Cette carte de la Warner a été délivrée à Luis Buñuel en 1944, à l'occasion de son troisième séjour à Hollywood (Burbank) qui durera près d'un an et demi et qui sera certainement le plus intense. Il était initialement prévu que Buñuel produise et réalise des versions espagnoles des grands succès de la Warner. Dans un télégramme du 21 juin 1944 à Max Aub, il annonce même : « M. Warner m'a donné la permission de faire des films en anglais ». Mais tous les projets sont abandonnés au fur et à mesure et il ne reste que des collaborations anonymes à plusieurs projets dont la plus célèbre fut celle au film The Beast with five fingers, particulièrement la scène de la main dans la bibliothèque que Buñuel affirme avoir écrite sans en avoir eu le crédit (Buñuel, Mon dernier soupir, Laffont, 1982). Cinéaste mais avant tout émigré, il est finalement employé à divers postes qui consistent principalement à remanier les productions anglophones de la Warner destinées aux marchés espagnol et sud-américain.
Frustré par ce manque de liberté artistique, il a toutes les peines du monde à s'adapter au système normé de la grande maison de productions cinématographiques. Buñuel gardera alors un goût amer de cette expérience qui fera naître chez lui une relation contradictoire d'amour et de haine avec les Etats-Unis.
Le 17 novembre 1945 la Warner met fin à son contrat, les doublages en langue espagnole et portugaise ayant été exportés en Amérique latine pour des raisons de coût et de relations politiques entre les Etats-Unis et l'Amérique hispanophone et lusophone.

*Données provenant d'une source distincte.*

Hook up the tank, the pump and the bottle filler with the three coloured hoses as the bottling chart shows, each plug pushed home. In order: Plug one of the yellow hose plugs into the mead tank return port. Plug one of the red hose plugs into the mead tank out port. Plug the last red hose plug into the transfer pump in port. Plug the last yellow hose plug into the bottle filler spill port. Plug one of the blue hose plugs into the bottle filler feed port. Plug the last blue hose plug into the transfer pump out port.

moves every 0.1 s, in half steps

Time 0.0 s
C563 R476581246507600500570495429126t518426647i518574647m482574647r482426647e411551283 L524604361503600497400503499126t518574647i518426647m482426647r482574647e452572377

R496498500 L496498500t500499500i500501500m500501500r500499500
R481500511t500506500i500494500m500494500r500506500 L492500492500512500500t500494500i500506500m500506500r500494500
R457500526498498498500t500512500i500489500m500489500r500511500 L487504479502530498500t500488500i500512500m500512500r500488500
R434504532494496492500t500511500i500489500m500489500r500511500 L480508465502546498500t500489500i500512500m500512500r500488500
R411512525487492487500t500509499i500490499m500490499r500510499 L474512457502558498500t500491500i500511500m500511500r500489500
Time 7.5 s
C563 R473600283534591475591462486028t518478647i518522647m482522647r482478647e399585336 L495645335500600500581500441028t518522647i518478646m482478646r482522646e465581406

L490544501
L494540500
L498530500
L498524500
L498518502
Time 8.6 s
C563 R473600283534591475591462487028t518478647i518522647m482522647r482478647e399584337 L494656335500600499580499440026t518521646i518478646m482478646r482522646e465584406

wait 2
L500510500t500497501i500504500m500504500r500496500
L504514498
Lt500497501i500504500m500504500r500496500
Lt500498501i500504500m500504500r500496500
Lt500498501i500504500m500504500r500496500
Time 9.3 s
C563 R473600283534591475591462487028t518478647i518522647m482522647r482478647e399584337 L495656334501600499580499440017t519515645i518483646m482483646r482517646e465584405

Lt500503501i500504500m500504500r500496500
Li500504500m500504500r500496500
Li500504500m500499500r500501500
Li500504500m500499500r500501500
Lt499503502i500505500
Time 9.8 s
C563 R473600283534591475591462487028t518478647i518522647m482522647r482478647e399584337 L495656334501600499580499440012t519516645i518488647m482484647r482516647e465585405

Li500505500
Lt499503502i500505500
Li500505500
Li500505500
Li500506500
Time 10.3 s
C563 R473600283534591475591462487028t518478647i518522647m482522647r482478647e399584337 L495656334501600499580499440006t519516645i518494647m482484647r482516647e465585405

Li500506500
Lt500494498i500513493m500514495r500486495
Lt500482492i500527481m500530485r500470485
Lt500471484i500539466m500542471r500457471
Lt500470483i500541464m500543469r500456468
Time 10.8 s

Buñuel passe encore quelques mois à Los Angeles avant de partir s'installer au Mexique. L'expérience américaine de Buñuel est finalement contrastée : bien qu'elle lui ait procuré une certaine aisance financière, elle ne lui a pas permis d'atteindre ses ambitions cinématographiques. Le cinéaste y parviendra finalement : il reprendra au Mexique son activité de réalisateur et obtiendra le prix de la mise en scène du Festival de Cannes en 1951 pour son drame social Los Olvidados.
On joint le stylo en plaqué or Cartier modèle Vendôme de Buñuel, accessoire fétiche du réalisateur tout au long de sa carrière.